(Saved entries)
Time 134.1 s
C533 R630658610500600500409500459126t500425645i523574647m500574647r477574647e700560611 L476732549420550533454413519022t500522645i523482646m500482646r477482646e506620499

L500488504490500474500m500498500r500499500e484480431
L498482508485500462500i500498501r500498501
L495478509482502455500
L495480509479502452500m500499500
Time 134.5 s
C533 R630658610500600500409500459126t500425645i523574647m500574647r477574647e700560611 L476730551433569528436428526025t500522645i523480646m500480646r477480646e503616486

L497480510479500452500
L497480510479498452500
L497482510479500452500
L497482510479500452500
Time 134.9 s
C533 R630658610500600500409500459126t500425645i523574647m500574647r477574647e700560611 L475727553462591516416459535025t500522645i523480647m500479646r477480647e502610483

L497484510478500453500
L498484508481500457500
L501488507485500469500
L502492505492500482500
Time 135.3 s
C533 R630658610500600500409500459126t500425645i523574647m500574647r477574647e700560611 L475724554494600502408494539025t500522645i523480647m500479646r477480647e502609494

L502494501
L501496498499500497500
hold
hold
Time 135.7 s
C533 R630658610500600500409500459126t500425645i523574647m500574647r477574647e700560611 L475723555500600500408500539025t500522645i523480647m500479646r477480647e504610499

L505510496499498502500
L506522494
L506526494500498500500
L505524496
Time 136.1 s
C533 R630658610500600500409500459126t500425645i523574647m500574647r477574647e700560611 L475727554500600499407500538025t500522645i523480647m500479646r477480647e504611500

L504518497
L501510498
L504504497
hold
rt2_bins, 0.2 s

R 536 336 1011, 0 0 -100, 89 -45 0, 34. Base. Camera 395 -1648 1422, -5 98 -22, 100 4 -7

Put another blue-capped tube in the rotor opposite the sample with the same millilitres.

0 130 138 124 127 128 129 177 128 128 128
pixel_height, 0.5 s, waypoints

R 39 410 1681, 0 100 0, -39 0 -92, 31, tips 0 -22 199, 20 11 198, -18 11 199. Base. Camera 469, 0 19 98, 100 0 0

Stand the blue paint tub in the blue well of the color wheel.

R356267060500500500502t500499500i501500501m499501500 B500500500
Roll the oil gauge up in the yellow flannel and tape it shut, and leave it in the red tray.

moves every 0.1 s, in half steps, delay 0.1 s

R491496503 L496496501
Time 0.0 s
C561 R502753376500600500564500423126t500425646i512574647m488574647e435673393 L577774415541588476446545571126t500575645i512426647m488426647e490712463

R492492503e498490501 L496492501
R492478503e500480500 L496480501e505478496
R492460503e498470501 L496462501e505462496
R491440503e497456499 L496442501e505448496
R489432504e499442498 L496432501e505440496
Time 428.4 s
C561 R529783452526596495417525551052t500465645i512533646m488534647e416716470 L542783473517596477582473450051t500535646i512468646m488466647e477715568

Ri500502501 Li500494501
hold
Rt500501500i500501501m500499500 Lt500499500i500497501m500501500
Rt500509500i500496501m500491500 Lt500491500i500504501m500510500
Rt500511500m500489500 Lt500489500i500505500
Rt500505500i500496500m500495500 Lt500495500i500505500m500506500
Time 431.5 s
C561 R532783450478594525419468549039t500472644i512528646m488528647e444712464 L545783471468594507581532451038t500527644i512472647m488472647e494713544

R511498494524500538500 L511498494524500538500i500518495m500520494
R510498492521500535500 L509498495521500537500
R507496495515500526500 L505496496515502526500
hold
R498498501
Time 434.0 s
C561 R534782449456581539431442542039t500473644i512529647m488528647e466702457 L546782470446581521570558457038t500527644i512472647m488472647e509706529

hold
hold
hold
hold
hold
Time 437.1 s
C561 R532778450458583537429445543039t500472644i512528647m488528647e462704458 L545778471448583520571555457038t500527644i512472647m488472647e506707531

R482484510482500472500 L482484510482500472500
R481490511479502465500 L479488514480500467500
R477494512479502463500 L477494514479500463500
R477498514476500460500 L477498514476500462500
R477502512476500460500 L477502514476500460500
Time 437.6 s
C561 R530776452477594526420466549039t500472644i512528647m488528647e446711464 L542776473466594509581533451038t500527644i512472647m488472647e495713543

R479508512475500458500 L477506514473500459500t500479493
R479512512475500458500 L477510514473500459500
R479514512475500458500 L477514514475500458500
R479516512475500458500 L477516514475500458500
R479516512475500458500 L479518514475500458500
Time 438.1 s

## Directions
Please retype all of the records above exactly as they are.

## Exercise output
Time 134.1 s
C533 R630658610500600500409500459126t500425645i523574647m500574647r477574647e700560611 L476732549420550533454413519022t500522645i523482646m500482646r477482646e506620499

L500488504490500474500m500498500r500499500e484480431
L498482508485500462500i500498501r500498501
L495478509482502455500
L495480509479502452500m500499500
Time 134.5 s
C533 R630658610500600500409500459126t500425645i523574647m500574647r477574647e700560611 L476730551433569528436428526025t500522645i523480646m500480646r477480646e503616486

L497480510479500452500
L497480510479498452500
L497482510479500452500
L497482510479500452500
Time 134.9 s
C533 R630658610500600500409500459126t500425645i523574647m500574647r477574647e700560611 L475727553462591516416459535025t500522645i523480647m500479646r477480647e502610483

L497484510478500453500
L498484508481500457500
L501488507485500469500
L502492505492500482500
Time 135.3 s
C533 R630658610500600500409500459126t500425645i523574647m500574647r477574647e700560611 L475724554494600502408494539025t500522645i523480647m500479646r477480647e502609494

L502494501
L501496498499500497500
hold
hold
Time 135.7 s
C533 R630658610500600500409500459126t500425645i523574647m500574647r477574647e700560611 L475723555500600500408500539025t500522645i523480647m500479646r477480647e504610499

L505510496499498502500
L506522494
L506526494500498500500
L505524496
Time 136.1 s
C533 R630658610500600500409500459126t500425645i523574647m500574647r477574647e700560611 L475727554500600499407500538025t500522645i523480647m500479646r477480647e504611500

L504518497
L501510498
L504504497
hold
rt2_bins, 0.2 s

R 536 336 1011, 0 0 -100, 89 -45 0, 34. Base. Camera 395 -1648 1422, -5 98 -22, 100 4 -7

Put another blue-capped tube in the rotor opposite the sample with the same millilitres.

0 130 138 124 127 128 129 177 128 128 128
pixel_height, 0.5 s, waypoints

R 39 410 1681, 0 100 0, -39 0 -92, 31, tips 0 -22 199, 20 11 198, -18 11 199. Base. Camera 469, 0 19 98, 100 0 0

Stand the blue paint tub in the blue well of the color wheel.

R356267060500500500502t500499500i501500501m499501500 B500500500
Roll the oil gauge up in the yellow flannel and tape it shut, and leave it in the red tray.

moves every 0.1 s, in half steps, delay 0.1 s

R491496503 L496496501
Time 0.0 s
C561 R502753376500600500564500423126t500425646i512574647m488574647e435673393 L577774415541588476446545571126t500575645i512426647m488426647e490712463

R492492503e498490501 L496492501
R492478503e500480500 L496480501e505478496
R492460503e498470501 L496462501e505462496
R491440503e497456499 L496442501e505448496
R489432504e499442498 L496432501e505440496
Time 428.4 s
C561 R529783452526596495417525551052t500465645i512533646m488534647e416716470 L542783473517596477582473450051t500535646i512468646m488466647e477715568

Ri500502501 Li500494501
hold
Rt500501500i500501501m500499500 Lt500499500i500497501m500501500
Rt500509500i500496501m500491500 Lt500491500i500504501m500510500
Rt500511500m500489500 Lt500489500i500505500
Rt500505500i500496500m500495500 Lt500495500i500505500m500506500
Time 431.5 s
C561 R532783450478594525419468549039t500472644i512528646m488528647e444712464 L545783471468594507581532451038t500527644i512472647m488472647e494713544

R511498494524500538500 L511498494524500538500i500518495m500520494
R510498492521500535500 L509498495521500537500
R507496495515500526500 L505496496515502526500
hold
R498498501
Time 434.0 s
C561 R534782449456581539431442542039t500473644i512529647m488528647e466702457 L546782470446581521570558457038t500527644i512472647m488472647e509706529

hold
hold
hold
hold
hold
Time 437.1 s
C561 R532778450458583537429445543039t500472644i512528647m488528647e462704458 L545778471448583520571555457038t500527644i512472647m488472647e506707531

R482484510482500472500 L482484510482500472500
R481490511479502465500 L479488514480500467500
R477494512479502463500 L477494514479500463500
R477498514476500460500 L477498514476500462500
R477502512476500460500 L477502514476500460500
Time 437.6 s
C561 R530776452477594526420466549039t500472644i512528647m488528647e446711464 L542776473466594509581533451038t500527644i512472647m488472647e495713543

R479508512475500458500 L477506514473500459500t500479493
R479512512475500458500 L477510514473500459500
R479514512475500458500 L477514514475500458500
R479516512475500458500 L477516514475500458500
R479516512475500458500 L479518514475500458500
Time 438.1 s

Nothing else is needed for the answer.